And those people are the people that develop the body of material that later people (and now LLMs) learn from.
A language doesn't have to be unique to still have a particular taste associated with its patterns and idioms, and it would unfortunate if LLM influence had the effect of suppressing the ability for that new style to develop.
The advantage rather for llms in strongly typed languages is that compilers can catch errors early and give the model early automated feedback so you don’t have to.
With weakly typed (and typically interpreted) languages they will need to run the code which maybe quite slow to do so or not realistic.
Simply put agentic coding loops prefer stronger static analysis capabilities.

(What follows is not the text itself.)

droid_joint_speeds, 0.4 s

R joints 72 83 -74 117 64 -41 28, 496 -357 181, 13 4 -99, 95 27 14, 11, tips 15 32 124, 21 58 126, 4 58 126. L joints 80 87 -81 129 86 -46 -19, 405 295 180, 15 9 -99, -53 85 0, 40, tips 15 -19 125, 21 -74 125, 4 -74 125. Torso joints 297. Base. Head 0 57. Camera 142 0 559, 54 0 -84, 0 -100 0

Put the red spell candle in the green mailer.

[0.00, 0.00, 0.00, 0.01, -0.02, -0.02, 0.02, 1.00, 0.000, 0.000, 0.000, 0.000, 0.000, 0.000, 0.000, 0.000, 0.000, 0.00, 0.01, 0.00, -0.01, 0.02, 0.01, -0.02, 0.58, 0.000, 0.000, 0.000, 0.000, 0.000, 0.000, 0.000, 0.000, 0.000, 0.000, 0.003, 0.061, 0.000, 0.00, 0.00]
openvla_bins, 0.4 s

Contrast with the likes of Swift - been around for years but it’s so bloated and obscure that coding agents (not just humans) have problems using it fully.

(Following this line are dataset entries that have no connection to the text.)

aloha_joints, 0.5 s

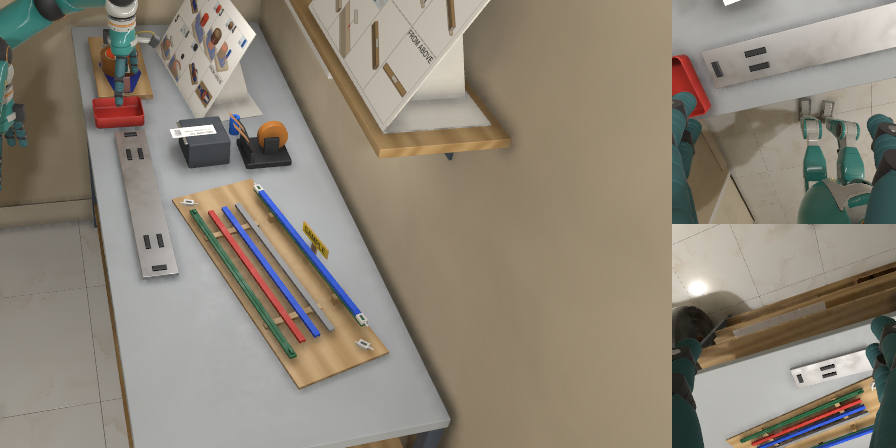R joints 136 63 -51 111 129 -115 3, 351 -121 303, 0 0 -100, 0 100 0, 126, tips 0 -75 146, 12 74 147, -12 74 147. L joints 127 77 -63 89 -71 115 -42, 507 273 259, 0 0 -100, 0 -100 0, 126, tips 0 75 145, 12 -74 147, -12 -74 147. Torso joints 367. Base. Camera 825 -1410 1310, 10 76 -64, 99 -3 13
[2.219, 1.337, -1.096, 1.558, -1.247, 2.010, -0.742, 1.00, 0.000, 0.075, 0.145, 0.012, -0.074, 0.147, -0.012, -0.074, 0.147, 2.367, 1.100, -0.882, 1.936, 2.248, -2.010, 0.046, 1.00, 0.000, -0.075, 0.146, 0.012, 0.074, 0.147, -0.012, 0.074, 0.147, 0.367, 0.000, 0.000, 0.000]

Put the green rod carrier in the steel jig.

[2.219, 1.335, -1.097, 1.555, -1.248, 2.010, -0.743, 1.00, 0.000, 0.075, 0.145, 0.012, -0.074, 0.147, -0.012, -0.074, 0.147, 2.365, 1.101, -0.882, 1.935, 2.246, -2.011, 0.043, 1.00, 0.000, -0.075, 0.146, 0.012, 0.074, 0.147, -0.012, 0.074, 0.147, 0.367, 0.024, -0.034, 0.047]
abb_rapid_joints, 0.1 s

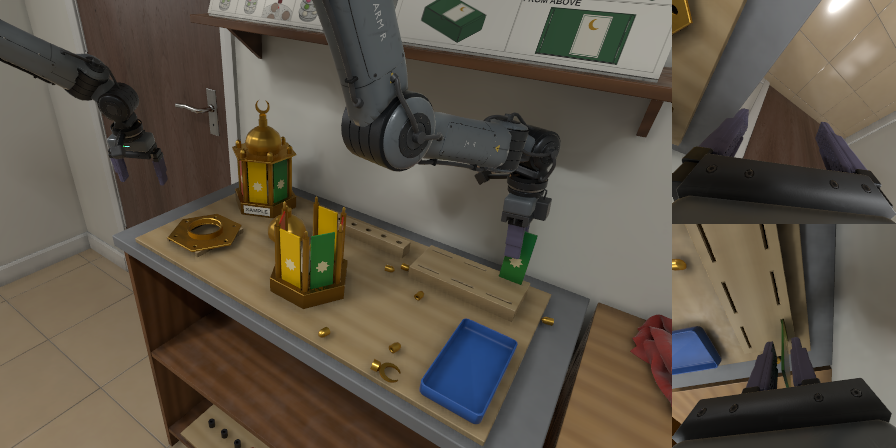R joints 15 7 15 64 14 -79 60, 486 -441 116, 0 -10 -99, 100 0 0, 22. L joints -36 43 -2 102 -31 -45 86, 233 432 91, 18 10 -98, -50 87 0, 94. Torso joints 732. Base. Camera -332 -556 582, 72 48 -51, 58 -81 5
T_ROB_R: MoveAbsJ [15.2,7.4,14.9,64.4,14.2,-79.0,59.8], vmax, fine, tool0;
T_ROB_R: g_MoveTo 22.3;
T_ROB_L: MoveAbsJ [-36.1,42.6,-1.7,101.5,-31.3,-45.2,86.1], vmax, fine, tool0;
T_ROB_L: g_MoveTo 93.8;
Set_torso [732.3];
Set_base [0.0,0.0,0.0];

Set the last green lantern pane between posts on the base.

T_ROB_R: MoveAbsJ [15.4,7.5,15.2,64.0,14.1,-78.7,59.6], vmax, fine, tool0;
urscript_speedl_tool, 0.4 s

The only problem I’ve ever had was on maybe 3 total occasions it’s added a return statement, I assume because of the syntax similarity with ruby
also, some nonstatic languages have a habit of having least surprise in their codebases -- it's often possible to effectively guess the types flowing through at the callsite. zero refactoring feedback necessary is better than even one.
But those are exactly the same mistakes most humans make when writing bash scripts, which makes them inherently flaky.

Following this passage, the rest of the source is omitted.